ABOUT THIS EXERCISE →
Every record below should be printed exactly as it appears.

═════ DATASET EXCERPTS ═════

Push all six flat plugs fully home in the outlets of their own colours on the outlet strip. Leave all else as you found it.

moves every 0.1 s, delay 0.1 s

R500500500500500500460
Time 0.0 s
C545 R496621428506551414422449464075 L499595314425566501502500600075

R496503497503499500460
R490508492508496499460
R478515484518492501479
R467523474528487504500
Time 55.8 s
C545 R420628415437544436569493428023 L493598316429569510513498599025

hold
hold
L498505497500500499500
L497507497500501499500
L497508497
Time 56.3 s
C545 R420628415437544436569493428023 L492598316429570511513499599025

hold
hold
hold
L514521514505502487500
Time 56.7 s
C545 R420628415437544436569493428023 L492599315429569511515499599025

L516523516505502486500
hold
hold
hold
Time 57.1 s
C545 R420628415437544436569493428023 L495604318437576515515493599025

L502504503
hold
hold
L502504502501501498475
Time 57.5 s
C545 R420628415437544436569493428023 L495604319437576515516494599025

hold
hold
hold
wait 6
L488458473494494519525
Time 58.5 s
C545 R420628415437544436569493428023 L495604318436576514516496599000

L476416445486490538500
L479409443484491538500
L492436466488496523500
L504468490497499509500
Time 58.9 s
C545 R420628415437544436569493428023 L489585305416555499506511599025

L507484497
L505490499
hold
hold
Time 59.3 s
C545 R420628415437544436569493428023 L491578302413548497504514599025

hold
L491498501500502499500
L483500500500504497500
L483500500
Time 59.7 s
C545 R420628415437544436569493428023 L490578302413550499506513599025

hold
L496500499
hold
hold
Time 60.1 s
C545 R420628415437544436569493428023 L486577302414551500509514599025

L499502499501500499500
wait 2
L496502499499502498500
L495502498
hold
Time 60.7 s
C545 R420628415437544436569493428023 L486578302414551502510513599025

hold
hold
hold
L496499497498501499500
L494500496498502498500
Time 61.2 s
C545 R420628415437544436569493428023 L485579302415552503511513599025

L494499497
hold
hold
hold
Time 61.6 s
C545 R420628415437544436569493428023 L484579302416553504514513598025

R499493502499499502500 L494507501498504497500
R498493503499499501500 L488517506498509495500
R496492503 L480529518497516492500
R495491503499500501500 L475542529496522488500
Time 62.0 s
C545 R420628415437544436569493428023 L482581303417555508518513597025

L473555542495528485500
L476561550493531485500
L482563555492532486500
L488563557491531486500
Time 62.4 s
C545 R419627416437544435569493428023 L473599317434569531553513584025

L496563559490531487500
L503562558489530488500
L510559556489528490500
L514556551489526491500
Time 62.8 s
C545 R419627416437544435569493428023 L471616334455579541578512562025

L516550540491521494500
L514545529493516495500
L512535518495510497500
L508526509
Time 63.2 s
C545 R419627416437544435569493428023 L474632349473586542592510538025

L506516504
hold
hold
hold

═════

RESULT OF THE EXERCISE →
Push all six flat plugs fully home in the outlets of their own colours on the outlet strip. Leave all else as you found it.

moves every 0.1 s, delay 0.1 s

R500500500500500500460
Time 0.0 s
C545 R496621428506551414422449464075 L499595314425566501502500600075

R496503497503499500460
R490508492508496499460
R478515484518492501479
R467523474528487504500
Time 55.8 s
C545 R420628415437544436569493428023 L493598316429569510513498599025

hold
hold
L498505497500500499500
L497507497500501499500
L497508497
Time 56.3 s
C545 R420628415437544436569493428023 L492598316429570511513499599025

hold
hold
hold
L514521514505502487500
Time 56.7 s
C545 R420628415437544436569493428023 L492599315429569511515499599025

L516523516505502486500
hold
hold
hold
Time 57.1 s
C545 R420628415437544436569493428023 L495604318437576515515493599025

L502504503
hold
hold
L502504502501501498475
Time 57.5 s
C545 R420628415437544436569493428023 L495604319437576515516494599025

hold
hold
hold
wait 6
L488458473494494519525
Time 58.5 s
C545 R420628415437544436569493428023 L495604318436576514516496599000

L476416445486490538500
L479409443484491538500
L492436466488496523500
L504468490497499509500
Time 58.9 s
C545 R420628415437544436569493428023 L489585305416555499506511599025

L507484497
L505490499
hold
hold
Time 59.3 s
C545 R420628415437544436569493428023 L491578302413548497504514599025

hold
L491498501500502499500
L483500500500504497500
L483500500
Time 59.7 s
C545 R420628415437544436569493428023 L490578302413550499506513599025

hold
L496500499
hold
hold
Time 60.1 s
C545 R420628415437544436569493428023 L486577302414551500509514599025

L499502499501500499500
wait 2
L496502499499502498500
L495502498
hold
Time 60.7 s
C545 R420628415437544436569493428023 L486578302414551502510513599025

hold
hold
hold
L496499497498501499500
L494500496498502498500
Time 61.2 s
C545 R420628415437544436569493428023 L485579302415552503511513599025

L494499497
hold
hold
hold
Time 61.6 s
C545 R420628415437544436569493428023 L484579302416553504514513598025

R499493502499499502500 L494507501498504497500
R498493503499499501500 L488517506498509495500
R496492503 L480529518497516492500
R495491503499500501500 L475542529496522488500
Time 62.0 s
C545 R420628415437544436569493428023 L482581303417555508518513597025

L473555542495528485500
L476561550493531485500
L482563555492532486500
L488563557491531486500
Time 62.4 s
C545 R419627416437544435569493428023 L473599317434569531553513584025

L496563559490531487500
L503562558489530488500
L510559556489528490500
L514556551489526491500
Time 62.8 s
C545 R419627416437544435569493428023 L471616334455579541578512562025

L516550540491521494500
L514545529493516495500
L512535518495510497500
L508526509
Time 63.2 s
C545 R419627416437544435569493428023 L474632349473586542592510538025

L506516504
hold
hold
hold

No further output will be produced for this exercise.